Como decíamos ayer, visto y no visto. Un viaje alrededor del Monda en compañía de amigos.
Gracias, Juan, Esther, Jesús, Troglo, Juan Pablo, Oti, Faín, Mercedes, Roque, Adela, Peter, Miguel Ángel, María, Javier y compañía. Fue un placer y un lujo compartir con vosotros una noche tan inaudita.
Sí amigos, estas son las fotos del concierto que nuestra infatigable y generosa amiga Esther seleccionó y me envió y que, con su permiso expreso, cuelgo. Todas excepto las dos que ella puso en su blog son inéditas. Gracias de nuevo, Esther. Había muy poca luz y sabemos cuán exigente eres contigo misma y con tu trabajo, pero las fotografías nos parecen magníficas y simbolizan en toda su dimensión lo que para nosotros representó aquella noche. Como comprenderás, publicarlas aquí por vez primera supone para mí y mis compañeros un orgullo y un privilegio de primer orden.
Ya veis que casi todos los disparos me los llevé yo, pero he de precisar que Miguel Ángel y Andrés estaban casi en penumbra, como se aprecia en los vídeos.
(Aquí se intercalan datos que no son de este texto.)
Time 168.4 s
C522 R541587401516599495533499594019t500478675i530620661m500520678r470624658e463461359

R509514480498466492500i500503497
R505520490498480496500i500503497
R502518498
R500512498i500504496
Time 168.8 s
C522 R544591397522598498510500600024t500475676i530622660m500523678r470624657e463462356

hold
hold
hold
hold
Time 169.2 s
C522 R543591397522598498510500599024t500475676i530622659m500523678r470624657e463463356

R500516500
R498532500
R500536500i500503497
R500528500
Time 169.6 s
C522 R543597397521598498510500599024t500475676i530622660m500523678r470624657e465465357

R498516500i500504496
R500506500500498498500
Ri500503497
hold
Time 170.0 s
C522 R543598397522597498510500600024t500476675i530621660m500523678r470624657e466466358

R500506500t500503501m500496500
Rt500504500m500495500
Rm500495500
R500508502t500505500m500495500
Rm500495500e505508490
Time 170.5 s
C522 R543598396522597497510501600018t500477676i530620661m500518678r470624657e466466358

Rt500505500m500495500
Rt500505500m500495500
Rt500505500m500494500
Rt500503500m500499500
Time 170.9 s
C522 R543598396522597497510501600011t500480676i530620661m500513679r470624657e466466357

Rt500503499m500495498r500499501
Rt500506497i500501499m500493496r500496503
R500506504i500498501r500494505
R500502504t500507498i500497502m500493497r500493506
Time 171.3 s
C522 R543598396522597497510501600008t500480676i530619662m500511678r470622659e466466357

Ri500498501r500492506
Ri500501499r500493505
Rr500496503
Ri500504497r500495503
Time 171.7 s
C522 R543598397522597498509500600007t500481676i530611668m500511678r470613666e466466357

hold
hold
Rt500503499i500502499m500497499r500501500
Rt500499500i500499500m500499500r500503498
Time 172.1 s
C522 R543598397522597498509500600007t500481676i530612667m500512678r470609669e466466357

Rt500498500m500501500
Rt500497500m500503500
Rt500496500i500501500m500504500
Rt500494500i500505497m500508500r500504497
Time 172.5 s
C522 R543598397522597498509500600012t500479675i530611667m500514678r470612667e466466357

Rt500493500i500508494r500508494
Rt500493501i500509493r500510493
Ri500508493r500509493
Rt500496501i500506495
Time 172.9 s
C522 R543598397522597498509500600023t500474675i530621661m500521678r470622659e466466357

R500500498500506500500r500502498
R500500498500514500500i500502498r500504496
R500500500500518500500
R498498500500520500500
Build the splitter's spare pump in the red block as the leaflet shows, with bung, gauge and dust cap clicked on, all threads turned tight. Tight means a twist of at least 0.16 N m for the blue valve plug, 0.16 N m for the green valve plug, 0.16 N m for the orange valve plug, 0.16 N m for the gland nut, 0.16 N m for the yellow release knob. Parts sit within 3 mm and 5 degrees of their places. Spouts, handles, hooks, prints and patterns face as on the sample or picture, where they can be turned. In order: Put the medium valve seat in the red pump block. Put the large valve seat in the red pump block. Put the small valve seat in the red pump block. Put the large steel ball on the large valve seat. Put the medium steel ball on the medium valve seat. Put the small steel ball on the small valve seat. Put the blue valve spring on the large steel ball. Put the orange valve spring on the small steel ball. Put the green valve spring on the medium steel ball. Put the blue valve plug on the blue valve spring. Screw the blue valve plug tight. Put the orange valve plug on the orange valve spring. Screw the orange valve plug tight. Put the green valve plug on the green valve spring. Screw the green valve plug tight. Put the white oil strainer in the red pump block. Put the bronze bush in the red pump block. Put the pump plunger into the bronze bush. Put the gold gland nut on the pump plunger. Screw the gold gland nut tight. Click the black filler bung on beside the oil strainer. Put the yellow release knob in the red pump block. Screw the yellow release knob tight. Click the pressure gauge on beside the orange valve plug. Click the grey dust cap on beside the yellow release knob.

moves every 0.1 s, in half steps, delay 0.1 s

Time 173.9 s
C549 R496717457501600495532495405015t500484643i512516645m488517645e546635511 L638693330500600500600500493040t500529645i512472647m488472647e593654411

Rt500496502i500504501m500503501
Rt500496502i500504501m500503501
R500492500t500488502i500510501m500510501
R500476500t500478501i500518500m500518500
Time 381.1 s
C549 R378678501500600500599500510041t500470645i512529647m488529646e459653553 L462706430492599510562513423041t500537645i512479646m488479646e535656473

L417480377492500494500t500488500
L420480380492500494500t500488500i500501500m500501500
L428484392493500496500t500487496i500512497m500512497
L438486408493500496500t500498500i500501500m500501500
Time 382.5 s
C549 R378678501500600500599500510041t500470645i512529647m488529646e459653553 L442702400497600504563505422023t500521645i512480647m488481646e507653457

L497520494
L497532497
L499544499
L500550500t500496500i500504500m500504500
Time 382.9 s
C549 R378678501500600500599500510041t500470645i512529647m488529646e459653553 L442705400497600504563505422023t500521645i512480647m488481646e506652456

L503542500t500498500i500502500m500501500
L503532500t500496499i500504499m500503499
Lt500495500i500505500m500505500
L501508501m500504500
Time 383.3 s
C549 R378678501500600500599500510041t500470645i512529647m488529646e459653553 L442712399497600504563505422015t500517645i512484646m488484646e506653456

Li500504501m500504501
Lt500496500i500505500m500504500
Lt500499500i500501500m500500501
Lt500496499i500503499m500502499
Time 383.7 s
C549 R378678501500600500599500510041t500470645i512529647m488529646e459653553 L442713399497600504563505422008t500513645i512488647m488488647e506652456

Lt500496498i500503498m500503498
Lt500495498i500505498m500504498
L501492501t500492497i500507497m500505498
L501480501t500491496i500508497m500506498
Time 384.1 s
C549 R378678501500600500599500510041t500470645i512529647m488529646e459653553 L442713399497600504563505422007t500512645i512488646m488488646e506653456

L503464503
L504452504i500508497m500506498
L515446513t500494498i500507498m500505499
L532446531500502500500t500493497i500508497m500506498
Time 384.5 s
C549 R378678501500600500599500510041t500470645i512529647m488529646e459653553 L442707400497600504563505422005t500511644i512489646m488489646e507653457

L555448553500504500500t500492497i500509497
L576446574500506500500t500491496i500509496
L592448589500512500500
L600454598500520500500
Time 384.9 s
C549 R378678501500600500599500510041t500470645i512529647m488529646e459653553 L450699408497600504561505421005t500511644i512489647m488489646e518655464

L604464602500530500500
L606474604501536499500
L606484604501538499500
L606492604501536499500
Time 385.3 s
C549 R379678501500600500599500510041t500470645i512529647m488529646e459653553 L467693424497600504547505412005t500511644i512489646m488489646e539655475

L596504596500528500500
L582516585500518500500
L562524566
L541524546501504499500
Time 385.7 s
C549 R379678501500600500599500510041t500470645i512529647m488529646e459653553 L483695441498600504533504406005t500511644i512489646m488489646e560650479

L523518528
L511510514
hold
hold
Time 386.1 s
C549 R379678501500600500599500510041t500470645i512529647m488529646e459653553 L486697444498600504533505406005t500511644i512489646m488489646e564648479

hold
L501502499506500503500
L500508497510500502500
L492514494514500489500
Para terminar, ahí van dos de los últimos temas compuestos por Miguel Ángel Monda, también inéditos, que interpretamos en La Fídula, "En sus ojos" y "De paseo con El Cañas". Los grabó Oti Fidalgo con el móvil de Juan Pablo Muñoz Zielinski.
Sí, amigos..., ahí me tenéis, tan vivo y humeante como un volcán a punto de entrar en erupción y fotografiado nada menos que por Esther Cidoncha, la fotógrafa de jazz más grande de nuestra galaxia. ¿Dónde? En el Café Concierto La Fídula. ¿Cuándo? El sábado pasado, en el transcurso de una noche mágica que insufló en nuestros espíritus nuevos bríos, grandes emociones y muy buenos augurios para el futuro; una noche que nunca olvidaremos quienes tuvimos la suerte de estar allí.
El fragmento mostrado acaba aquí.